Build a balanced portfolio

I have always strived for a well-rounded and diversified portfolio with different types of stocks. This strategy allows me to tailor my investments to my risk and return preferences, not to mention create smooth returns over time.

To start, a new investor might consider building a portfolio split between growth and dividend stocks. I think 10-15 is a good number to aim for.

Greggs, Ashtead, And Games workshop are examples of UK shares that investors can consider adding to their ISAs or SIPPs. Investors may also consider adding to their holdings with fast-growing US technology stocks Nvidia, TeslaAnd Amazon. While these types of growth stocks can be volatile, they can provide significant share price appreciation over the long term.

I think it makes sense to add some dividend stocks on the side so that a steady stream of income can be reinvested, helping to compound profits connection over time. Companies in this category include Aviva, HSBCAnd Halma.

A passive income of £20,000+

A quick and easy way to achieve such diversification could be to invest in one exchange traded fund (ETF). The iShares FTSE 250 ETF (LSE: MIDDLE) is one such instrument that offers a good mix of growth and dividend stocks.

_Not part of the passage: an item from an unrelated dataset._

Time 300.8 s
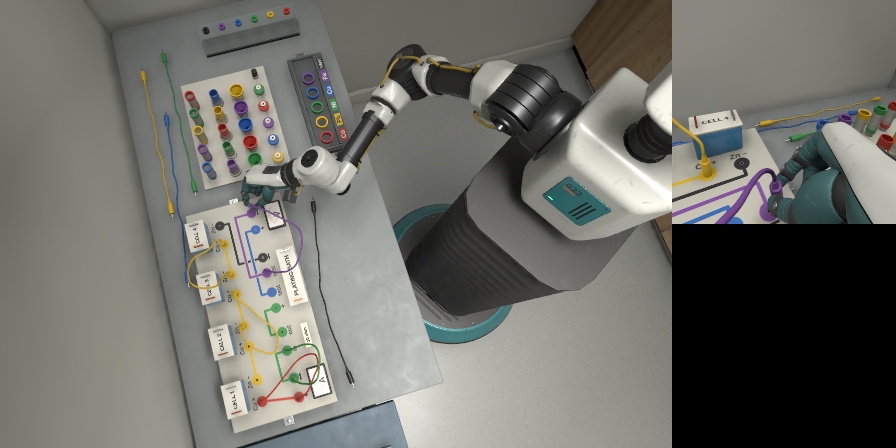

As the name suggests, it invests in the entire FTSE 250 index, with weightings based on market capitalization. This allows investors to effectively spread risk while offering a wide selection of investment options.

The fund’s largest holdings include financial service providers Alliance Witanhobby specialist Games Workshop and real estate investment fund Tritax big box.

On the other hand, most of the index’s revenue is generated in Britain, where economic conditions remain difficult. But on balance, I still think the fund is an attractive investment for long-term investors.

This FTSE 250 fund has achieved an average annual return of 8.4% since 2004. Past performance is not always a reliable indicator of future returns. But if this continues, a monthly investment of £500 in it would return £507,618 over 25 years.

A pension pot of this size could then provide a passive income of £20,305, based on a 4% withdrawal rate. And in combination with the state pension, this could provide a significant cash flow that one can live on after retirement.